Current operating systems on x86-64 enforce a pointer structure where the upper
16 bits and the lower 3 bits of an pointer are forced to be zero, [see Wikipedia
for more details](https://en.wikipedia.org/wiki/X86-64#Virtual_address_space_details)
Since there is no way to represent 64 bit integers, the following properties
would be nice, regarding to unboxing (i.e. using the register value for directly
in an operation without any bit modifications to make it fit):
1. Fast 32bit integers, without the need for unboxing the values first. This is
possible on x86-64 if only the upper 32 bits are used for tagging, since x86
allows direct operations on the lower 32 bits.

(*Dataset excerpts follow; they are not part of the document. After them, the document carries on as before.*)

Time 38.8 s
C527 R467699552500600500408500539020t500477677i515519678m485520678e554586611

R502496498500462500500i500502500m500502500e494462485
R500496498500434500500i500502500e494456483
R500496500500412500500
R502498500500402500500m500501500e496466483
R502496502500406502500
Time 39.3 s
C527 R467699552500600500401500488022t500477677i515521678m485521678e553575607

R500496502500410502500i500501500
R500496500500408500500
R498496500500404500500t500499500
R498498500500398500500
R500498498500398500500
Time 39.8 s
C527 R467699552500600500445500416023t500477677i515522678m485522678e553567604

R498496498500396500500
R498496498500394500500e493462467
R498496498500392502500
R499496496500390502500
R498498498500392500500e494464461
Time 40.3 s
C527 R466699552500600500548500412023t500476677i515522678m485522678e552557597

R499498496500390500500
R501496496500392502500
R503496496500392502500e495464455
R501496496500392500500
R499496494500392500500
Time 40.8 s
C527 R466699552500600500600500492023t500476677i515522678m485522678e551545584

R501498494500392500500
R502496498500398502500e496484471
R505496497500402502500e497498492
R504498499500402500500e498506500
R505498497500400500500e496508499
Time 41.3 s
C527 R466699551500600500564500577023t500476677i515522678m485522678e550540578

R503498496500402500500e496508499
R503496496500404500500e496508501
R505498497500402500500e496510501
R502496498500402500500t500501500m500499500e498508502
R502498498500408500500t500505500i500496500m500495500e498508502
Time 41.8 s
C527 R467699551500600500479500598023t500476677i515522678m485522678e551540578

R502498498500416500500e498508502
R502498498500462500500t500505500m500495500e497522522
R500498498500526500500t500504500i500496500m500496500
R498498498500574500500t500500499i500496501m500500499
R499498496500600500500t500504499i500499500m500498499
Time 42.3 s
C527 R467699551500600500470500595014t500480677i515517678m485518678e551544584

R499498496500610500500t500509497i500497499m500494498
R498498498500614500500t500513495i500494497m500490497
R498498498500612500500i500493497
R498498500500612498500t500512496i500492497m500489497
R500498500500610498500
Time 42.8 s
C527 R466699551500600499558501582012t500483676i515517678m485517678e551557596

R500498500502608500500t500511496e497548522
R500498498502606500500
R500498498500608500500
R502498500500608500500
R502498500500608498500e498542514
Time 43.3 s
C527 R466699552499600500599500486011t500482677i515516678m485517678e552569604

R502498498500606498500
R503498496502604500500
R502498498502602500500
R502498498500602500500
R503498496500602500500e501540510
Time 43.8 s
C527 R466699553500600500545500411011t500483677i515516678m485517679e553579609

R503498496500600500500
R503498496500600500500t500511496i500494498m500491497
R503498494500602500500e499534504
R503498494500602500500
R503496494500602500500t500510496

2. Fast pointer access on x86-64. Since a valid virtual address is only 48 bits
wide, the upper 16 bits can be used for tagging. If the pointer tag is all-zero,
then no unboxing would be needed.
3. Fast double-precision floating point access. Since there are 2^51 NaN values, but
only one is used in practise, it is possible to implement fast float operations
without unboxing.
4. Use additional tag bits not only to determine that a register value is a pointer,
but also to determine which type of pointer it is, e.g. to differentiate between
objects pointers and functions pointers.
Property (1.) cannot be achieved if the lower bits are used for tagging. V8 uses
the lower bits for tagging, but seems to have an optimizing compiler to avoid
unnecessary boxing/unboxing operations.
Having property (2.) means that pointers can be dereferenced without unboxing.
Property (2.) is in conflict with property (3.), since a valid pointer value can
also be a valid float value, therefore float values have to be unboxed.
Property (2.) can also not be directly combined with property (4.), since it is
not possible to store any additional information about the pointer without
modifying it.
Property (2.) seems to help with garbage collection, since the garbage collector
does not have to perform any modifications on the pointer to resolve it.
Properties (1.), (2.) and (4.) can be achieved without conflict using NaN boxing.
This means that only for pointer access the values have to be unboxed before use.
At least on x86-64, floating point and 32-bit integer operations can be performed
directly on the register, without modifying bit operations.
Only pointers have to be unboxed before use, but the 48 bit pointers of x86-64
are small enough to be stored in the 51 bit fraction of a NaN double.